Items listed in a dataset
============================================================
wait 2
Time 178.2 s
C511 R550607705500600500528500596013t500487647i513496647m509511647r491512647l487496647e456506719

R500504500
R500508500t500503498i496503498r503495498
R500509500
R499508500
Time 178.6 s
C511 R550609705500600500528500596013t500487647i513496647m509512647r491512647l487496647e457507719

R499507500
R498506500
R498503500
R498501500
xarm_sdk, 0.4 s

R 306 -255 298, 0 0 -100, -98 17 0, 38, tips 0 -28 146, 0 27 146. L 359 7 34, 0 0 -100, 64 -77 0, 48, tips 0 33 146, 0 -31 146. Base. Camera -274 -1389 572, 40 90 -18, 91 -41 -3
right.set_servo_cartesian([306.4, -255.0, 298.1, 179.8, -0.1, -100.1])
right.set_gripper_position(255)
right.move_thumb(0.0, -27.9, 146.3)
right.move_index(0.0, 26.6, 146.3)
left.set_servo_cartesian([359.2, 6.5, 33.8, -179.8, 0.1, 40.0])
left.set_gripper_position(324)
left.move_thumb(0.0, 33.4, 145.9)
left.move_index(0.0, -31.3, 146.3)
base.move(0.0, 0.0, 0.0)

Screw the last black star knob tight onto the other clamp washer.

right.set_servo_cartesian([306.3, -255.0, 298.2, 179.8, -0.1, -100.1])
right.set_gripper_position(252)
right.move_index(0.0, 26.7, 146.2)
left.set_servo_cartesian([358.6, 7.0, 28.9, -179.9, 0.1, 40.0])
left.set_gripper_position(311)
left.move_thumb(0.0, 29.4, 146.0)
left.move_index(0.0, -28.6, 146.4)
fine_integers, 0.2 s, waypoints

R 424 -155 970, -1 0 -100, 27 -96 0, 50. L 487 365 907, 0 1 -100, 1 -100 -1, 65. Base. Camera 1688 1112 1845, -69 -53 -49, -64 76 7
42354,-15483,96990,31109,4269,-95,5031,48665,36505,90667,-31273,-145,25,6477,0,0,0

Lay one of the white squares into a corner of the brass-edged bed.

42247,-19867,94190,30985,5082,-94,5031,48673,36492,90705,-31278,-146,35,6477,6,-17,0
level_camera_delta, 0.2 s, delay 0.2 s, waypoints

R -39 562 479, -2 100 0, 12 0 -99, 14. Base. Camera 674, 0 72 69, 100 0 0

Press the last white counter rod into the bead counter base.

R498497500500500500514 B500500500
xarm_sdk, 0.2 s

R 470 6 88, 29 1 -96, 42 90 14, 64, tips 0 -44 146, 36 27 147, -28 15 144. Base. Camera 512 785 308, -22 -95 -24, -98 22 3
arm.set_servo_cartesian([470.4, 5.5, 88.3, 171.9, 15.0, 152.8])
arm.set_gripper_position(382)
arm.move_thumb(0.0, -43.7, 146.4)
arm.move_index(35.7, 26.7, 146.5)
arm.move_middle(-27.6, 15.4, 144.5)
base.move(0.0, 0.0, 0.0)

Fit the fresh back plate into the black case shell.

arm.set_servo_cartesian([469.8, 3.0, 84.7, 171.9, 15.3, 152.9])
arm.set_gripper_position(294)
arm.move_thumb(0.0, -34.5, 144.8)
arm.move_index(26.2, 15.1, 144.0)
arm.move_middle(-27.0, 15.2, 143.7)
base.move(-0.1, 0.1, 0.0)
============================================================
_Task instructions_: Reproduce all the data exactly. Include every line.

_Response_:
wait 2
Time 178.2 s
C511 R550607705500600500528500596013t500487647i513496647m509511647r491512647l487496647e456506719

R500504500
R500508500t500503498i496503498r503495498
R500509500
R499508500
Time 178.6 s
C511 R550609705500600500528500596013t500487647i513496647m509512647r491512647l487496647e457507719

R499507500
R498506500
R498503500
R498501500
xarm_sdk, 0.4 s

R 306 -255 298, 0 0 -100, -98 17 0, 38, tips 0 -28 146, 0 27 146. L 359 7 34, 0 0 -100, 64 -77 0, 48, tips 0 33 146, 0 -31 146. Base. Camera -274 -1389 572, 40 90 -18, 91 -41 -3
right.set_servo_cartesian([306.4, -255.0, 298.1, 179.8, -0.1, -100.1])
right.set_gripper_position(255)
right.move_thumb(0.0, -27.9, 146.3)
right.move_index(0.0, 26.6, 146.3)
left.set_servo_cartesian([359.2, 6.5, 33.8, -179.8, 0.1, 40.0])
left.set_gripper_position(324)
left.move_thumb(0.0, 33.4, 145.9)
left.move_index(0.0, -31.3, 146.3)
base.move(0.0, 0.0, 0.0)

Screw the last black star knob tight onto the other clamp washer.

right.set_servo_cartesian([306.3, -255.0, 298.2, 179.8, -0.1, -100.1])
right.set_gripper_position(252)
right.move_index(0.0, 26.7, 146.2)
left.set_servo_cartesian([358.6, 7.0, 28.9, -179.9, 0.1, 40.0])
left.set_gripper_position(311)
left.move_thumb(0.0, 29.4, 146.0)
left.move_index(0.0, -28.6, 146.4)
fine_integers, 0.2 s, waypoints

R 424 -155 970, -1 0 -100, 27 -96 0, 50. L 487 365 907, 0 1 -100, 1 -100 -1, 65. Base. Camera 1688 1112 1845, -69 -53 -49, -64 76 7
42354,-15483,96990,31109,4269,-95,5031,48665,36505,90667,-31273,-145,25,6477,0,0,0

Lay one of the white squares into a corner of the brass-edged bed.

42247,-19867,94190,30985,5082,-94,5031,48673,36492,90705,-31278,-146,35,6477,6,-17,0
level_camera_delta, 0.2 s, delay 0.2 s, waypoints

R -39 562 479, -2 100 0, 12 0 -99, 14. Base. Camera 674, 0 72 69, 100 0 0

Press the last white counter rod into the bead counter base.

R498497500500500500514 B500500500
xarm_sdk, 0.2 s

R 470 6 88, 29 1 -96, 42 90 14, 64, tips 0 -44 146, 36 27 147, -28 15 144. Base. Camera 512 785 308, -22 -95 -24, -98 22 3
arm.set_servo_cartesian([470.4, 5.5, 88.3, 171.9, 15.0, 152.8])
arm.set_gripper_position(382)
arm.move_thumb(0.0, -43.7, 146.4)
arm.move_index(35.7, 26.7, 146.5)
arm.move_middle(-27.6, 15.4, 144.5)
base.move(0.0, 0.0, 0.0)

Fit the fresh back plate into the black case shell.

arm.set_servo_cartesian([469.8, 3.0, 84.7, 171.9, 15.3, 152.9])
arm.set_gripper_position(294)
arm.move_thumb(0.0, -34.5, 144.8)
arm.move_index(26.2, 15.1, 144.0)
arm.move_middle(-27.0, 15.2, 143.7)
base.move(-0.1, 0.1, 0.0)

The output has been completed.